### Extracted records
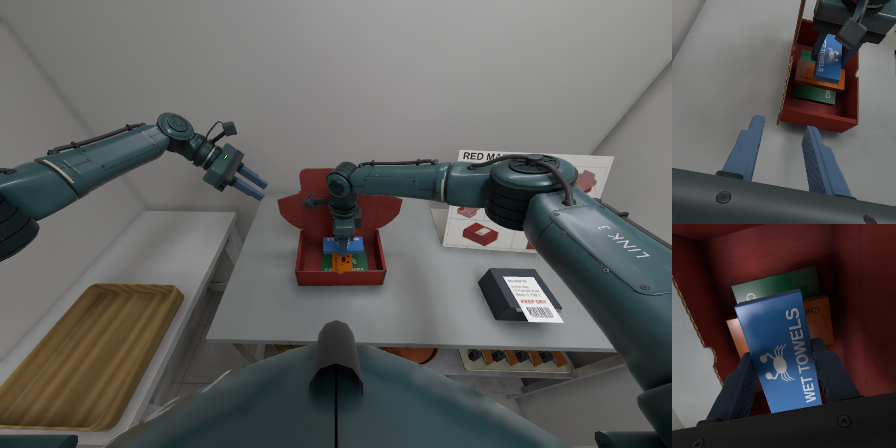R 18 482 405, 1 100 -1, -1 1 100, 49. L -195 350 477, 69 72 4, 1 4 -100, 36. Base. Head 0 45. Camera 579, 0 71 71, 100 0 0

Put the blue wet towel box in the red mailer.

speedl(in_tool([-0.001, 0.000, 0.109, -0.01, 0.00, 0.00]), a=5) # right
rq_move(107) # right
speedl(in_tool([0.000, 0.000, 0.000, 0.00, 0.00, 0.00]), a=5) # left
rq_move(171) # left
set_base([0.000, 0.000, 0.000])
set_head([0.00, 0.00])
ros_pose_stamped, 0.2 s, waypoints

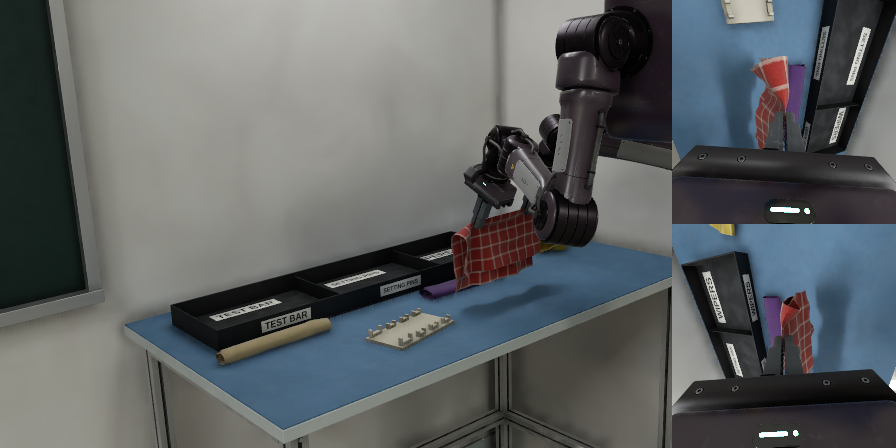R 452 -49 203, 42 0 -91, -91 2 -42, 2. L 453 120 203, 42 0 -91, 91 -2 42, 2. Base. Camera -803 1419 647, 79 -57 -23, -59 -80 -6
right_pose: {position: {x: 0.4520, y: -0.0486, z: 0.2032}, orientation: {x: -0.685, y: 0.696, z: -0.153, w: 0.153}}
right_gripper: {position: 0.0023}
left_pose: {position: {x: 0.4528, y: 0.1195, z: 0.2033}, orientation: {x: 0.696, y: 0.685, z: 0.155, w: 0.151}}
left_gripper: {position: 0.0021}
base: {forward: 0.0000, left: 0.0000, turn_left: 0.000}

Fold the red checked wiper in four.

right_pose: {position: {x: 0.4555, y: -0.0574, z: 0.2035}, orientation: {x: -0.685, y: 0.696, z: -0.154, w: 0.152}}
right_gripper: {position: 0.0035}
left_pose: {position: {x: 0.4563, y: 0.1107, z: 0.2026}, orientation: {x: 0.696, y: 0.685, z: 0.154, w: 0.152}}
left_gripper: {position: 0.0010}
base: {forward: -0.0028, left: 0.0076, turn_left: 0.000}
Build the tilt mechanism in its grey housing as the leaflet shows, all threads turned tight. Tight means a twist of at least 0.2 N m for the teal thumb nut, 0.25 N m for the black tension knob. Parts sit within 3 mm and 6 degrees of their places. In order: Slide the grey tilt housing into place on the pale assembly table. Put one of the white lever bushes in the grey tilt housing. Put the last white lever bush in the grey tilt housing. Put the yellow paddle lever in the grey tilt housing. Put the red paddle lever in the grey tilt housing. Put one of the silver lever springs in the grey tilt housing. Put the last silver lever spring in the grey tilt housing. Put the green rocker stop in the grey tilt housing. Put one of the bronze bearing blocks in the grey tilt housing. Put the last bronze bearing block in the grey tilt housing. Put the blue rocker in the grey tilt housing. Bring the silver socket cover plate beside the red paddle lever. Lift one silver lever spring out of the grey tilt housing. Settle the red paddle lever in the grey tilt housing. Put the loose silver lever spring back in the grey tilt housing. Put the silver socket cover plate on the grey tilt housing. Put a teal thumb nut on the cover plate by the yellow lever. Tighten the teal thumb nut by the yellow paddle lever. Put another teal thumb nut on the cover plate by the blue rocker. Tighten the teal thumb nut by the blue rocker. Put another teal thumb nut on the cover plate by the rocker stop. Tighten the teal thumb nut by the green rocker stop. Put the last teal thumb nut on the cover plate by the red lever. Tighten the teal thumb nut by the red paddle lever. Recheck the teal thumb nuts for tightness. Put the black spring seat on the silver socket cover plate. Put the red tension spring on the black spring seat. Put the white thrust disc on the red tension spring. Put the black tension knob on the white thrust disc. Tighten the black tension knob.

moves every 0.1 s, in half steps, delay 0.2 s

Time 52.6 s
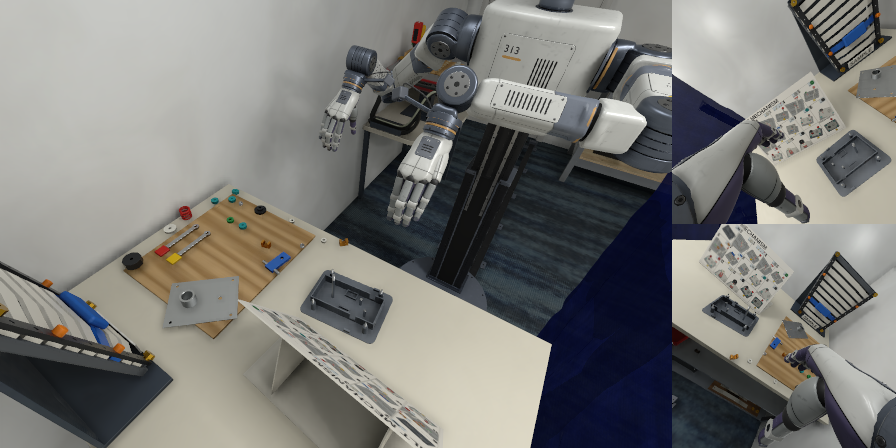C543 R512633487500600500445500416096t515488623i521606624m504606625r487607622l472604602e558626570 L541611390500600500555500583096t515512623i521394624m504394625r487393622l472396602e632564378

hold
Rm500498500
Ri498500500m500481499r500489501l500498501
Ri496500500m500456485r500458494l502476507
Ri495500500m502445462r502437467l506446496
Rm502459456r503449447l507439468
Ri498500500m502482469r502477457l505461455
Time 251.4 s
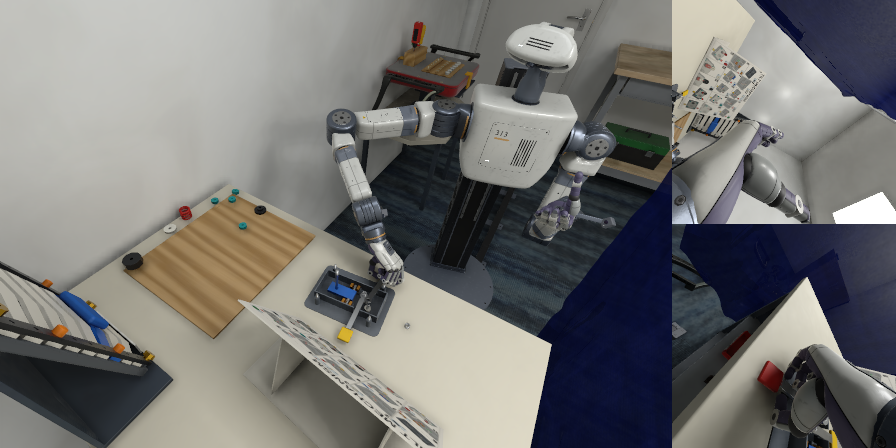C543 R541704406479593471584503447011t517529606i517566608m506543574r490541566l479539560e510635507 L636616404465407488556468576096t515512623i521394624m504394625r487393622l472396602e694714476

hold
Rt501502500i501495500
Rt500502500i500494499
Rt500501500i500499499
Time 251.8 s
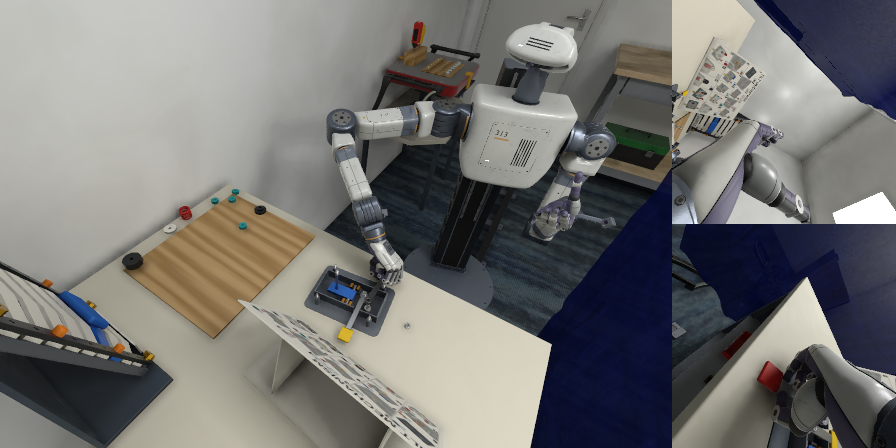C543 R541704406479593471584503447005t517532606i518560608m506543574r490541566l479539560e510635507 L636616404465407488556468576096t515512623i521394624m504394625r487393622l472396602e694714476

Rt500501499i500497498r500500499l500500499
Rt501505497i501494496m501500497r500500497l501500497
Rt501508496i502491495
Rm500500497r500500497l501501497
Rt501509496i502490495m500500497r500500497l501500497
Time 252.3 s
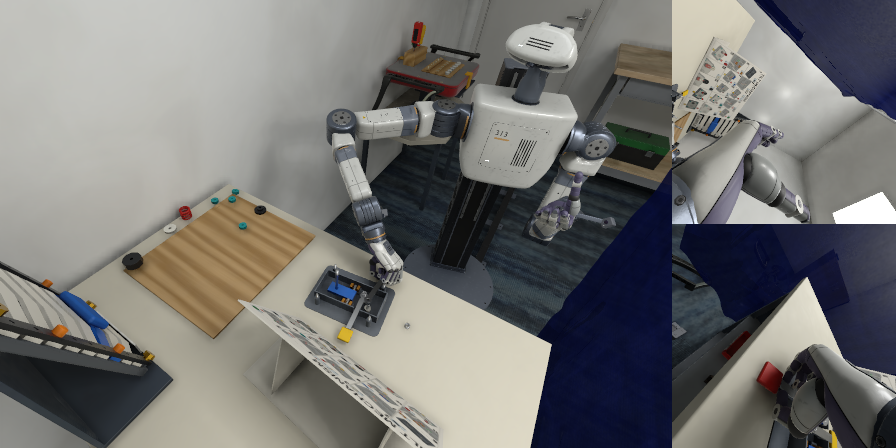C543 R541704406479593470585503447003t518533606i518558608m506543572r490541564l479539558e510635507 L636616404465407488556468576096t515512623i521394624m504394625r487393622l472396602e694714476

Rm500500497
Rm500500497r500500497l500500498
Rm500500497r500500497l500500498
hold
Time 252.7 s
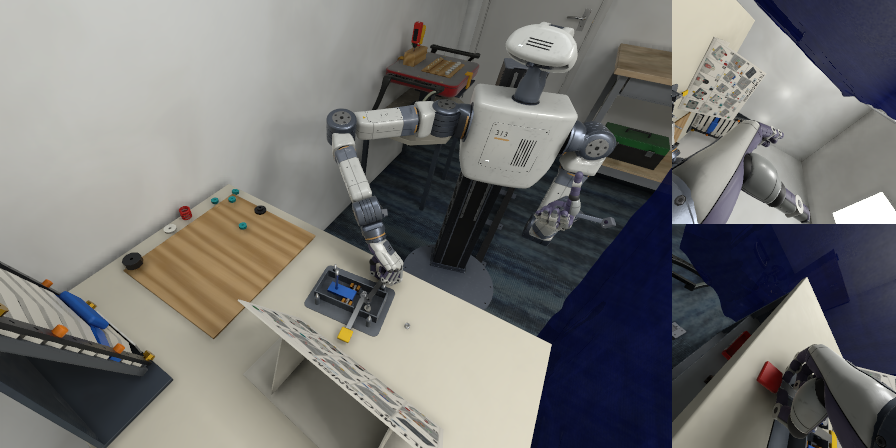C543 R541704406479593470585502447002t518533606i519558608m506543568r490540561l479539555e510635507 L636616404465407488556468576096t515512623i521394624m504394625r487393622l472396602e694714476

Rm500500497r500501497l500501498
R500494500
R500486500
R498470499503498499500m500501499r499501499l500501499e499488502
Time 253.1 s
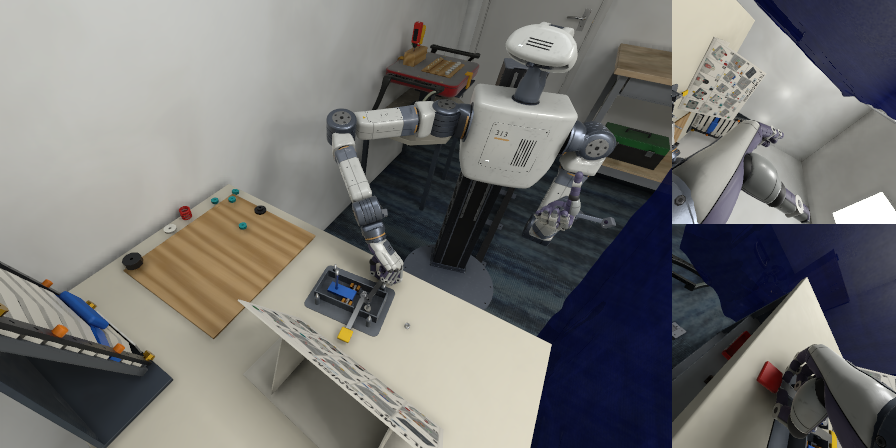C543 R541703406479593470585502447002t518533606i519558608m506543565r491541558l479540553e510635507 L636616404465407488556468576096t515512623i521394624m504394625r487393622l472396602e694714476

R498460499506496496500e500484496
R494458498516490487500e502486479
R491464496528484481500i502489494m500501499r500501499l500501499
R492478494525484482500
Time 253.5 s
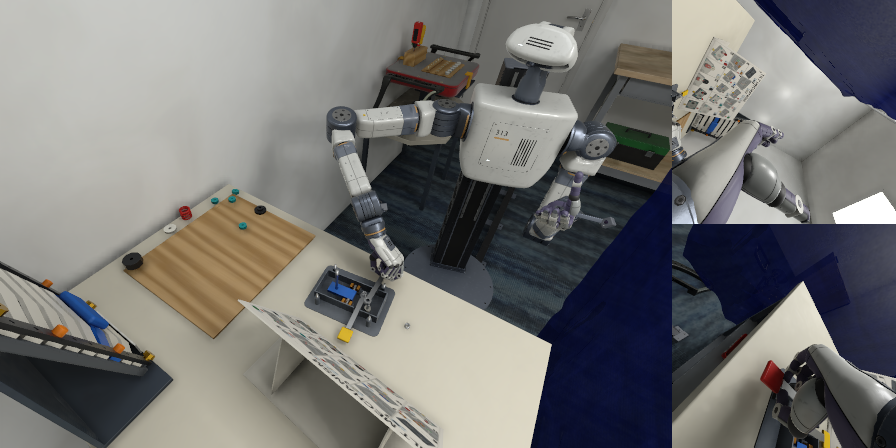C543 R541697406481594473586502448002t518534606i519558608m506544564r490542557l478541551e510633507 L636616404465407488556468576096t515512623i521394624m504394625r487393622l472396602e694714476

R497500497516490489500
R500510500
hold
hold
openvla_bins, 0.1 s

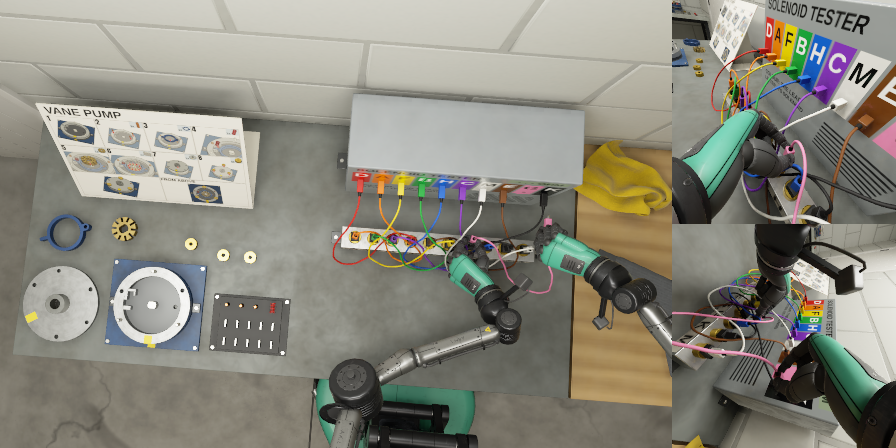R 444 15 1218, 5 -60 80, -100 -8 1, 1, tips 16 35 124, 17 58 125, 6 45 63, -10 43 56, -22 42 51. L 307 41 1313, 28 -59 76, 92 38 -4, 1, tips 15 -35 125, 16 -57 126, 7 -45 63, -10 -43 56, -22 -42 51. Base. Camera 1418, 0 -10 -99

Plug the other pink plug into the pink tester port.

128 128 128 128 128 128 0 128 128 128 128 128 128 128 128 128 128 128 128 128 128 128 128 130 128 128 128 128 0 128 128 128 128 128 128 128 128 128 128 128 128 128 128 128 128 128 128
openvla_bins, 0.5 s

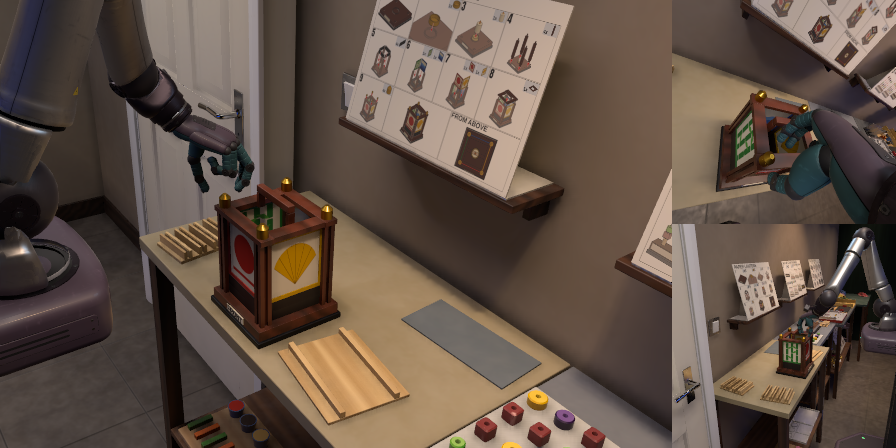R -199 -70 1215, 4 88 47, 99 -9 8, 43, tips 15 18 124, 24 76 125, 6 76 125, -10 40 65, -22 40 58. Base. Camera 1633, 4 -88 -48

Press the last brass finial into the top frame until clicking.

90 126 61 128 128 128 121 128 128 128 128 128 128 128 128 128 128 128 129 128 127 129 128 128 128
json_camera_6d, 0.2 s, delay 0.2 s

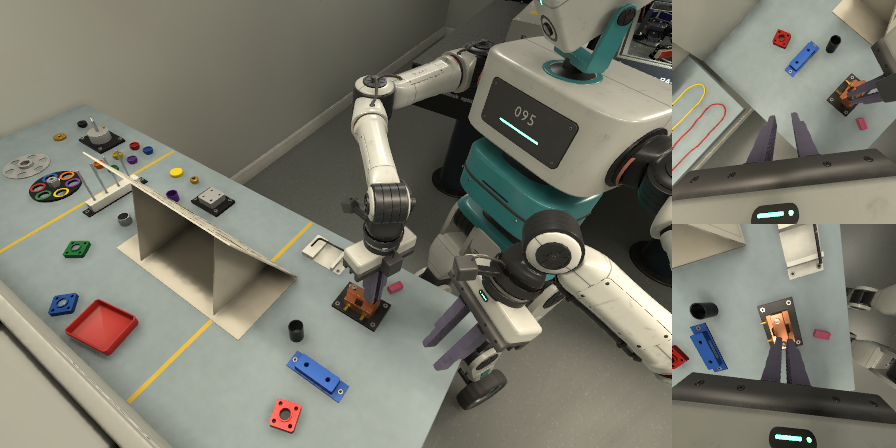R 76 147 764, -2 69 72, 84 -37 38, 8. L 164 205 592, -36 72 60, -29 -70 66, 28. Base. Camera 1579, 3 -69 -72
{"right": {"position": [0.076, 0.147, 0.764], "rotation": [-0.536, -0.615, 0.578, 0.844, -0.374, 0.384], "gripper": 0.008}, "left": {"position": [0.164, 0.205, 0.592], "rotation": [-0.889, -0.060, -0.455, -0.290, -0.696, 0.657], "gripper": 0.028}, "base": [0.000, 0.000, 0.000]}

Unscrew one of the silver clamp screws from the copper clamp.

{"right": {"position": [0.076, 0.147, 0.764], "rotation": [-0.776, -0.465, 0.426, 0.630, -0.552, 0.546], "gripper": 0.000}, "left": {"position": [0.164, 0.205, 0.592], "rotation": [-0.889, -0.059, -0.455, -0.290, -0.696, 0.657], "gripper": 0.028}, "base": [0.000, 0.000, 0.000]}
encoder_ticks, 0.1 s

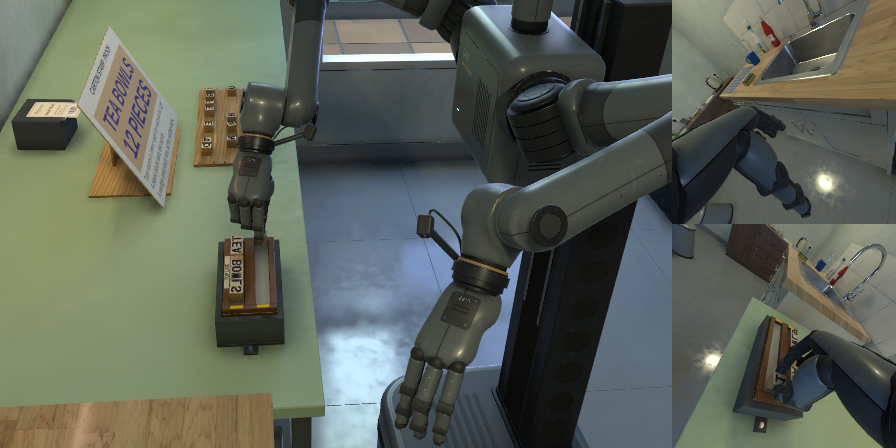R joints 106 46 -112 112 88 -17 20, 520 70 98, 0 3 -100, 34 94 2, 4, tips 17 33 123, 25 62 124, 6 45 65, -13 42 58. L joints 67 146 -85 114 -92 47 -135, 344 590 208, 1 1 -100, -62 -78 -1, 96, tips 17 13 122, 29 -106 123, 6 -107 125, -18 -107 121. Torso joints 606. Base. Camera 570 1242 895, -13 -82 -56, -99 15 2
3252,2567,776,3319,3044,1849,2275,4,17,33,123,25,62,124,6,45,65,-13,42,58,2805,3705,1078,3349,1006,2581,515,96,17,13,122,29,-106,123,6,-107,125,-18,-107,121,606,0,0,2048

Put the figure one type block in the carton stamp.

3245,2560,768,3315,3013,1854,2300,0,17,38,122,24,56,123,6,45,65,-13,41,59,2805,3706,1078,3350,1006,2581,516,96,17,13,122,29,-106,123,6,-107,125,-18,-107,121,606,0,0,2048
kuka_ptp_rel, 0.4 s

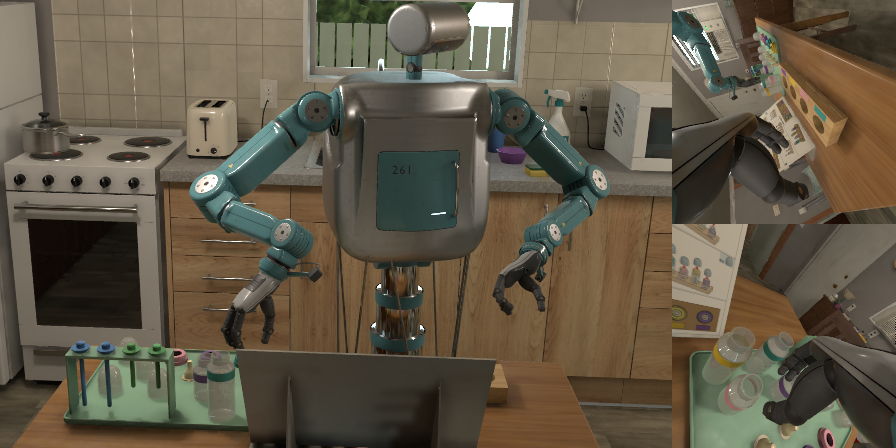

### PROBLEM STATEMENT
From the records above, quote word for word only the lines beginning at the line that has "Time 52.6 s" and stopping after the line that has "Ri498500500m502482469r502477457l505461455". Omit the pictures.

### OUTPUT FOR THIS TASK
Time 52.6 s
C543 R512633487500600500445500416096t515488623i521606624m504606625r487607622l472604602e558626570 L541611390500600500555500583096t515512623i521394624m504394625r487393622l472396602e632564378

hold
Rm500498500
Ri498500500m500481499r500489501l500498501
Ri496500500m500456485r500458494l502476507
Ri495500500m502445462r502437467l506446496
Rm502459456r503449447l507439468
Ri498500500m502482469r502477457l505461455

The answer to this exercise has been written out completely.